The mighty balor grunted, but nodded.
“We had all thought you defeated, Spider Queen,” Errtu said. “When you lost the Weave, and then watched as Tiamat’s plans, too, were foiled, we wondered, truly, if perhaps you would recede.”
“In reminding me, do you gain pleasure, Errtu?” Lolth asked. “For I should remind you that were I to destroy you here in this place, your home, you would truly be obliterated, never to return.”
“But it is a great compliment that I offer,” said the balor. “For you have not receded, skulking into the shadows, and truly, great Lady of Spiders, great Goddess of Chaos, this ambition and plan are your greatest scheme of all.”
“And you stand to gain,” she reminded him. He nodded, growled wickedly, and smiled hopefully. “Did I not promise you that Balor would be removed? That you could thrive in his absence?”
“Unending ambition, great Lady of Chaos,” said Errtu, who was clearly elated by the developments. “It is how we survive the boredom of passing millennia, is it not?”
“And yet, if you climb to the highest point you will ever know, it will leave you merely at the lowest point I have ever known,” Lolth said, a most vicious reminder of their relative stations.
Errtu scowled.
“Do not kill this one,” Lolth instructed. She waved her hand and a powerful roll of energy lifted K’yorl from the floor and sent her flipping and spinning through the air. “I might need her again.”
“Kill her?” Errtu asked as if the very thought was preposterous. “Torturing her brings me great pleasure, Lady of Pleasure and Pain!”
“I feel the same way about balors,” Lolth remarked, and she was simply gone in a puff of acrid black smoke. “And do take care that she cannot use her psionic trumpets to warn Demogorgon or Graz’zt, or any of the other demon lords.”
Errtu sat on his throne and tapped his clawed fingernails together in front of his flame-filled eyes.
So much to hate.
That was his nourishment.
CHAPTER 3
Me thinking’s not changed.

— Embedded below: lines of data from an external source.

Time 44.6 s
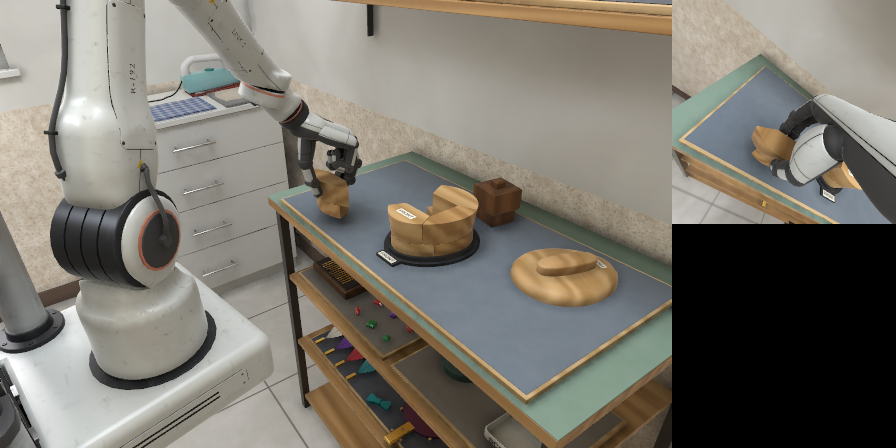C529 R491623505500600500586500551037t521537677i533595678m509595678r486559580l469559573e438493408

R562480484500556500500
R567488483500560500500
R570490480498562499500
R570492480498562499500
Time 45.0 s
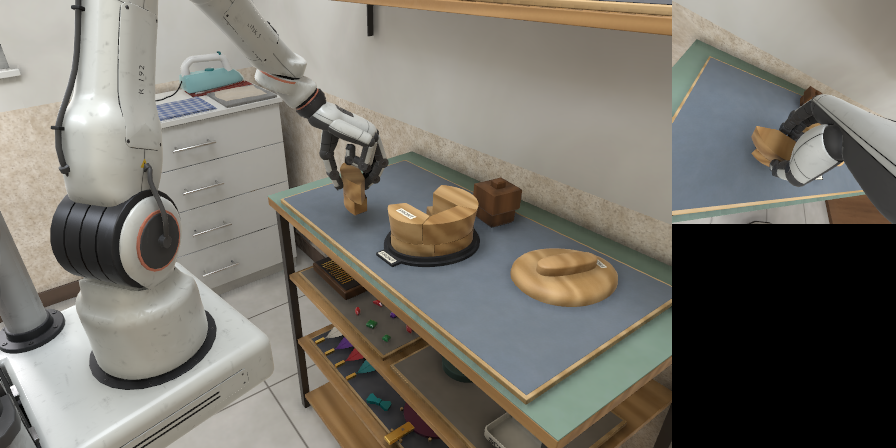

Four thousand’re needed,” Bruenor explained late that year of 1485 DR. Outside, winter was on in full, but in Mithral Hall, all seemed cozier than it had in many a year. The tunnels to Felbarr and Adbar were secured, and couriers moved between the three dwarven fortresses on a regular basis, with every new dispatch bringing news of growing excitement for the march to Gauntlgrym. The threat of the orcs felt far removed now.
“Might be more than that,” King Connerad remarked. “Harnoth’s had his griping, but Oretheo Spikes’s been there, every hour, whisperin’ in his ear. Now the young king’s thinking that Adbar’s best served by bringing the biggest force to Gauntlgrym.”
“Might be that he’s got his eyes on the throne,” General Dagnabbet chimed in.
“That ain’t for happenin’,” said Bruenor. “But let the hungry young one think what he’s thinkin’ if it’s getting me the warriors I need."
“If Gauntlgrym’s all ye say, then might be harder to keep the three citadels o’ the Silver Marches open and manned,” King Connerad said, with something in his tone that gave Bruenor pause-and not for the first time over these tendays of anticipation. Bruenor looked to Drizzt, who nodded, obviously catching the other king’s demeanor as well. “So when’re ye meanin’ to speak it clear, me friend?” Bruenor asked pointedly.
Connerad looked at him with puzzlement.
“I’m knowin’ yer heart, young Brawnanvil,” said Bruenor. “As I knowed yer Da’s, as I’m knowing me own.”
By that point, all eyes were squarely focused on the young King Connerad.
“Ye ain’t gettin’ Gauntlgrym’s throne,” said Bruenor.
“Not wantin’ it,” Connerad replied.
“But. .” Drizzt prompted.
Connerad sighed, snorted, and said nothing.
“But ye’re wantin’ to go,” said Bruenor.
Connerad snorted again, as if the mere suggestion was preposterous.
But Bruenor never blinked, and his probing expression would not let go of Connerad.
“Aye,” the young king finally admitted.
“Ye got Mithral Hall,” Bruenor replied. “We been through it, lad.